Here, I collected a list of practices that will help us boost the performance of our Angular applications.
This was inspired by Minko Gechev’s Angular Performance Checklist:
Before continuing with our list, a small tip to make your coding (and not just your code) optimized: Try using Bit (Github) to share and reuse Angular components to build apps faster with a consistent UI.
Bit is a duo of a component hub and a CLI tool. It gives you all the tools you need to isolate and share components. It is a great way to minimize wasted time spent on rewriting code, to increase collaboration across different teams and projects and to build a scalable and maintainable app.
1. ChangeDetectionStrategy.OnPush
Change detection is one of the most common features found in JS and its frameworks. This is the ability to detect when the user’s data have changed or altered then, update the DOM to reflect the changes.
Angular utilized Zone.js to monkey-patch each asynchronous event, so whenever any event occurs Angular runs change detection over its component tree.
Now, this would very easily lead to low performance if the CD runs when the data hasn’t deeply changed but has referentially changed.

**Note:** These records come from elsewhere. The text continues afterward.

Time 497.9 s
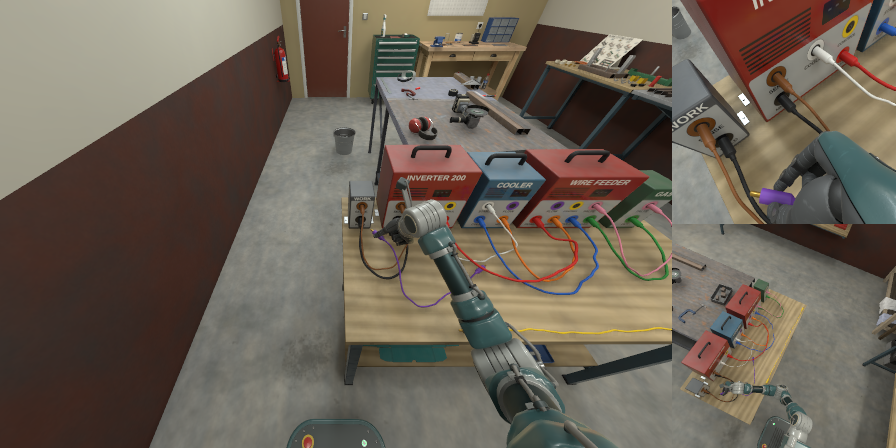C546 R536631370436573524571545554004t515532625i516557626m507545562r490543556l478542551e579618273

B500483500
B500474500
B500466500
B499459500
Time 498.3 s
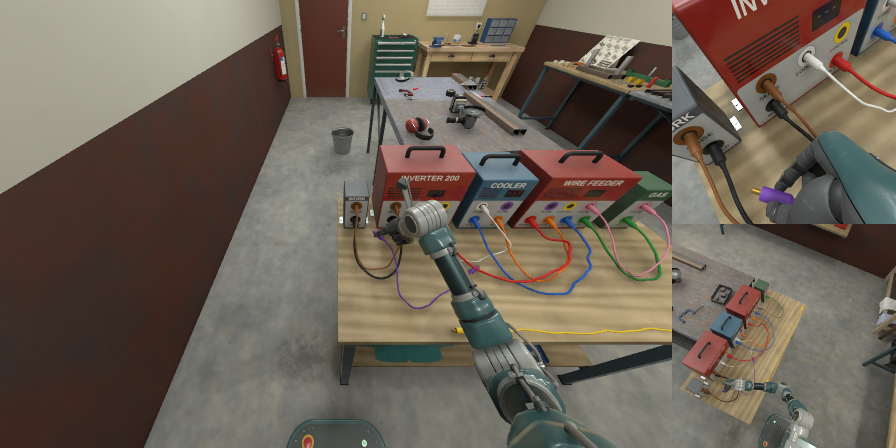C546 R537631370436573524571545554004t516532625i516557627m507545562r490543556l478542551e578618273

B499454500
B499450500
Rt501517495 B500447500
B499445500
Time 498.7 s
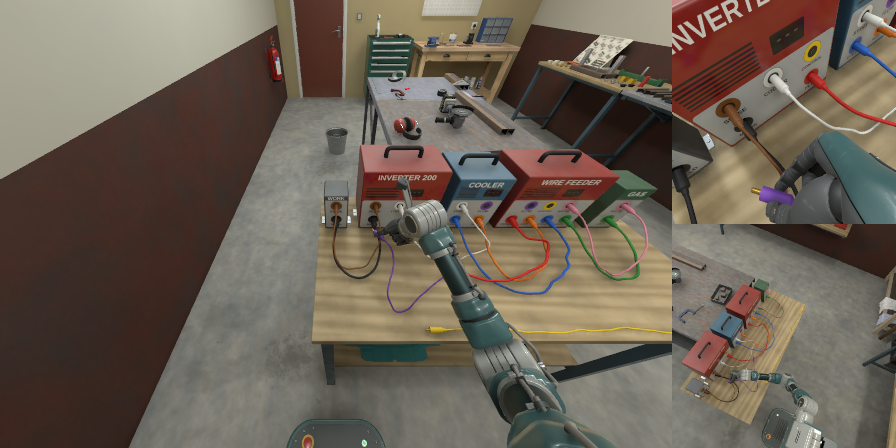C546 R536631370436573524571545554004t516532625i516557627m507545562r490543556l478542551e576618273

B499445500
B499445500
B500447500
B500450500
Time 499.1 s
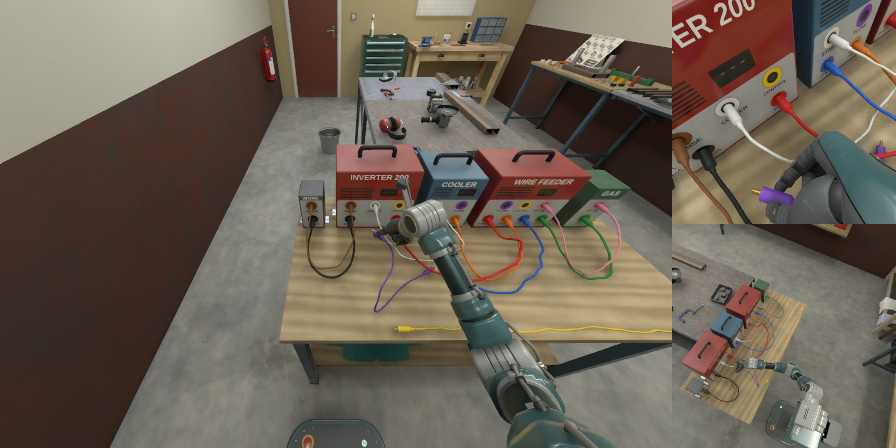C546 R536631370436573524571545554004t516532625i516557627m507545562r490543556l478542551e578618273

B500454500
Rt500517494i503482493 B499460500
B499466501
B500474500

How? What is deeply changed?
Components have inputs they use to receive data from their parent components. When an async event occurs, Angular parses the component tree and checks the input for any difference from its previous value. This checking for any differences is done via the strict equality operator. This operator checks for reference change in the component’s inputs, that’s a new memory allocation was done for the input’s current values.
With this Angular brought change detection strategies: Default and OnPush.
This OnPush change detection strategy disables CD to be run on a component and its children. When the app bootstraps, Angular runs CD on the OnPush component and disables it. On subsequent CD runs, the OnPush component is skipped along with its children components in the subtree.
CD will be run on the OnPush component only if the inputs have referentially changed.
2. Detaching the Change Detector
Every component in an Angular project tree has a change detector. We can inject this change detector (ChangeDetectorRef) to either detach the component from the CD tree or attach it to the CD tree. So, when Angular run CD on the component tree, the component with its sub-tree will be skipped.
This is done by the use of the ChangeDetectorRef
class.
export abstract class ChangeDetectorRef {
abstract markForCheck(): void; abstract detach(): void; abstract detectChanges(): void; abstract checkNoChanges(): void; abstract reattach(): void;
}
See the methods:
markForCheck: When a view uses the OnPush (checkOnce) change detection strategy, explicitly marks the view as changed so that it can be checked again. Components are normally marked as dirty (in need of rerendering) when inputs have changed or events have fired in the view. Call this method to ensure that a component is checked even if these triggers have not occurred.
detach: Detaches this view from the change-detection tree. A detached view is not checked until it is reattached. Use in combination with detectChanges()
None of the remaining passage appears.